WASHINGTON — SpaceX had its busiest month yet in April in terms of launches as the company emphasizes the value of a high flight rate.
A Falcon 9 lifted off from Cape Canaveral’s Space Launch Complex 40 at 5:27 p.m. Eastern April 29 carrying a payload of 53 Starlink satellites. SpaceX confirmed a successful deployment of the satellites an hour after liftoff.
The rocket’s first stage landed on a droneship in the Atlantic Ocean, completing its sixth flight. The booster was last used just three weeks earlier on the launch of a Crew Dragon on the Ax-1 private astronaut mission to the International Space Station, a 21-day turnaround that was the shortest between flights to date.
That launch was the sixth by SpaceX in April, the most by the company in any single calendar month.
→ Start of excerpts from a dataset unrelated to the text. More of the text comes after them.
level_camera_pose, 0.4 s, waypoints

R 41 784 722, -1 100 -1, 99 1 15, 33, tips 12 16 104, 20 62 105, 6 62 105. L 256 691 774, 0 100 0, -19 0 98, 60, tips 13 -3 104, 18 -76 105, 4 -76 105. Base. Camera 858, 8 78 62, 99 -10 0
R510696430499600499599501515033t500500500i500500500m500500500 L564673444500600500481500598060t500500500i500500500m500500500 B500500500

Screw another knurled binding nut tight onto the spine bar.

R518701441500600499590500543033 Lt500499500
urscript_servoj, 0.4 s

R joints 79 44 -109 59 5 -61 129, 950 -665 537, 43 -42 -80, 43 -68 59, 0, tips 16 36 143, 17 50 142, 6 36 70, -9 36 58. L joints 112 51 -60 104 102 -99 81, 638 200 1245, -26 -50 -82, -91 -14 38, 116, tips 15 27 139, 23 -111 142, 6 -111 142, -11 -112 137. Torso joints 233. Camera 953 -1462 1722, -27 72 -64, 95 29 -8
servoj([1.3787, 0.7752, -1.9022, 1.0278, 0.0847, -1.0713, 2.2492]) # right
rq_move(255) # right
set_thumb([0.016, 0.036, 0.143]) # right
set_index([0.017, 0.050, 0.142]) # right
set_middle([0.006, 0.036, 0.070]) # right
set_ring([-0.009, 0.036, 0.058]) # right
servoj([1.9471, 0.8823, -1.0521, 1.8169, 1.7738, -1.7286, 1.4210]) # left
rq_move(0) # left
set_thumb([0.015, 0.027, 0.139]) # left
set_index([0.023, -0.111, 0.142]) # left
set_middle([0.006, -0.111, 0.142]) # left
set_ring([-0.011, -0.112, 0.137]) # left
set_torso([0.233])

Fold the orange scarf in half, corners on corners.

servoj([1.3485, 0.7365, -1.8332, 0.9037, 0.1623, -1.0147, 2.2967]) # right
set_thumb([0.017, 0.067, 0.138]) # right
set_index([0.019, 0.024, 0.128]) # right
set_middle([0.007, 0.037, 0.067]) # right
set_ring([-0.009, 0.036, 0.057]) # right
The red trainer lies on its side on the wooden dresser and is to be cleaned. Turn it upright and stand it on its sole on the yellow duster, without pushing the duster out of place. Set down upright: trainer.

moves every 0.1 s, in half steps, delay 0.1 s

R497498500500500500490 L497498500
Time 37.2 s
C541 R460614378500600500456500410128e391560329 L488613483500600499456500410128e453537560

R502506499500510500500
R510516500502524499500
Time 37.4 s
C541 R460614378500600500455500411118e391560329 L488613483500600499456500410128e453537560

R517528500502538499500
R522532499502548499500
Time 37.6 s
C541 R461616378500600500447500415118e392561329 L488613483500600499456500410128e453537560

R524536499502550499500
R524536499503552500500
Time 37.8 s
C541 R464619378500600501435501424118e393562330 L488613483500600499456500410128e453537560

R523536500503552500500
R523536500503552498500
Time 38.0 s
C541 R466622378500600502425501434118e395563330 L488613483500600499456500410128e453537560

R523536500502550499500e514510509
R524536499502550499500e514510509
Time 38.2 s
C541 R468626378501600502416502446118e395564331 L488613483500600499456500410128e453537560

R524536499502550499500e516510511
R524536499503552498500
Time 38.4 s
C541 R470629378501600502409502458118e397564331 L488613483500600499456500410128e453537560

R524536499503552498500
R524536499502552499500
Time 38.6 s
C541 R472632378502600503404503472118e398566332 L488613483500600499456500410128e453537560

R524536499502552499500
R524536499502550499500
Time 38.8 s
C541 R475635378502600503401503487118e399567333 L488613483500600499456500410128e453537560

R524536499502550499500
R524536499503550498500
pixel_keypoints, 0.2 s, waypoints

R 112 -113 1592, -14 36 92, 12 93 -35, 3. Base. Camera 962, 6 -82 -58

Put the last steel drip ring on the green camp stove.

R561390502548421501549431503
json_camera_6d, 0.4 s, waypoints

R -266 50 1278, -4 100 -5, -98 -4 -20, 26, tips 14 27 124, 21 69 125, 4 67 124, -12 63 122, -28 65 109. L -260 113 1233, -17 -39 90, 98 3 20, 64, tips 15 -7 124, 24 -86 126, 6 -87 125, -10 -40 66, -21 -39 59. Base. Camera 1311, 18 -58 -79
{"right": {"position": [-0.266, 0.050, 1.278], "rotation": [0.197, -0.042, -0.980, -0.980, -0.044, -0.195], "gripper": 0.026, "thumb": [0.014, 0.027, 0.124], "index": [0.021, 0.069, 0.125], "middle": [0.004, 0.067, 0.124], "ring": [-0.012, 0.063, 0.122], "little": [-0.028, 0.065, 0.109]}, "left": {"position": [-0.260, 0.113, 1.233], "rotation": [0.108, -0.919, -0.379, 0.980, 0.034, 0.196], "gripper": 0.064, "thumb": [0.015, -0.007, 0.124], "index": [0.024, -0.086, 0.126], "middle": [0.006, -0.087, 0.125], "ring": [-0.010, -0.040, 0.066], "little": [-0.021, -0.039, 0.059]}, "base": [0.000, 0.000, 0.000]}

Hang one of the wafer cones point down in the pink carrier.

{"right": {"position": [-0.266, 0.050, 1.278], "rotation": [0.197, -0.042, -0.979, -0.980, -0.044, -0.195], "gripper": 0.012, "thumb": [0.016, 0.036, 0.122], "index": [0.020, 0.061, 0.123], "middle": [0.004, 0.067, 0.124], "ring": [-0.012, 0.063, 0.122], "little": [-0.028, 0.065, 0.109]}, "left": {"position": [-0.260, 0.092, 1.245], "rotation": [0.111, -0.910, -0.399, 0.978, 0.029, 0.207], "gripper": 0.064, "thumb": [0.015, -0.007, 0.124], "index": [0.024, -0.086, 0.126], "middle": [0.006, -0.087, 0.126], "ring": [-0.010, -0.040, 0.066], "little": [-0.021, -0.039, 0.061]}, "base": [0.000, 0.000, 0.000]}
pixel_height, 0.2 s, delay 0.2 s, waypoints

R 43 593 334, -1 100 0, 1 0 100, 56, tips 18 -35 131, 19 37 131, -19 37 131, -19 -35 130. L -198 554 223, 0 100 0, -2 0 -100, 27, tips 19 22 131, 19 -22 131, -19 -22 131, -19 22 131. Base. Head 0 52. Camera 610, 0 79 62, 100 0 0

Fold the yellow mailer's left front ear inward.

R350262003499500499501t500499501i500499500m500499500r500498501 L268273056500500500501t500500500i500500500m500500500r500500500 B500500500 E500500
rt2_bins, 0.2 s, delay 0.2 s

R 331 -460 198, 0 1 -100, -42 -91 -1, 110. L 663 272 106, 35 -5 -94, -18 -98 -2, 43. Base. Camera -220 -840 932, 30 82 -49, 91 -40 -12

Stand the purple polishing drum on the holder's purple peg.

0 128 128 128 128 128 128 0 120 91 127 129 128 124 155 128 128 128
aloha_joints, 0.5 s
The company has performed four launches in a month several times and five in December 2021. SpaceX has conducted 17 Falcon 9 launches so far this year, keeping the company on pace to meet a goal of one launch a week this year.
“Flight rate is really, really important,” Benji Reed, senior director of human spaceflight programs at SpaceX, said during a panel discussion at the AIAA ASCENDx Texas conference April 28. “Flight rate lets you learn, it lets you grow. You have to fly it correctly. You have to fly it safely.”
A key factor in that high flight rate is the company’s own Starlink constellation. While only two of the six launches in April were of Starlink satellites — the others were the Ax-1 and Crew-4 crewed missions, the Transporter-4 rideshare mission and the NROL-85 classified mission for the National Reconnaissance Office — 10 of the 17 Falcon 9 launches so far this year have been for the deployment of the broadband constellation.
The Starlink launches, Reed said, are important for such things as pushing the limits of reusability. “It allows us to really learn and expand the envelope of what it takes to fly at a very high flight rate,” he said.
“This is the kind of flight rate that we need to be thinking about as an industry,” he added. “We should all look forward to the day soon when we are launching every day, every hour, every minute.”
Starship environmental delay
While SpaceX steps up its launch cadence, its Starship program remains mired in delays. The Federal Aviation Administration announced April 29 it was again pushing back the deadline for the completion of an environmental assessment for orbital launches of that vehicle from SpaceX’s Boca Chica, Texas, test site. The new deadline is now May 31, a one-month delay.
“SpaceX made multiple changes to its application that require additional FAA analysis,” the FAA said in a statement to reporters. “The agency continues to review around 18,000 general public comments.”
The FAA didn’t identify what changes SpaceX made and how they might affect the review of what is called a programmatic environmental assessment (PEA). “The FAA is finalizing the review of the Final PEA, including responding to comments and ensuring consistency with SpaceX’s licensing application,” a statement on the FAA website for the effort states. “The FAA is also completing consultation and confirming mitigations for the proposed SpaceX operations. All consultations must be complete before the FAA can issue the Final PEA.”
According to a “permitting dashboard” operated by the Department of Transportation, the assessment did complete one such consultation, involving an Endangered Species Act consultation with the Fish and Wildlife Service, April 22. Another consultation, called the Section 106 Review after its section of the National Historic Preservation Act, is scheduled to be completed in early May.
While this is the fourth time that the FAA has pushed back completion of the environmental assessment, originally scheduled for the end of 2021, it is not clear that this alone is delaying the first orbital launch of Starship. While SpaceX showed a fully stacked Starship vehicle in February in Boca Chica, neither the Super Heavy booster nor Starship upper stage displayed then are expected to fly as the company moved to testing other hardware, with no firm timeline of having a vehicle ready to flight.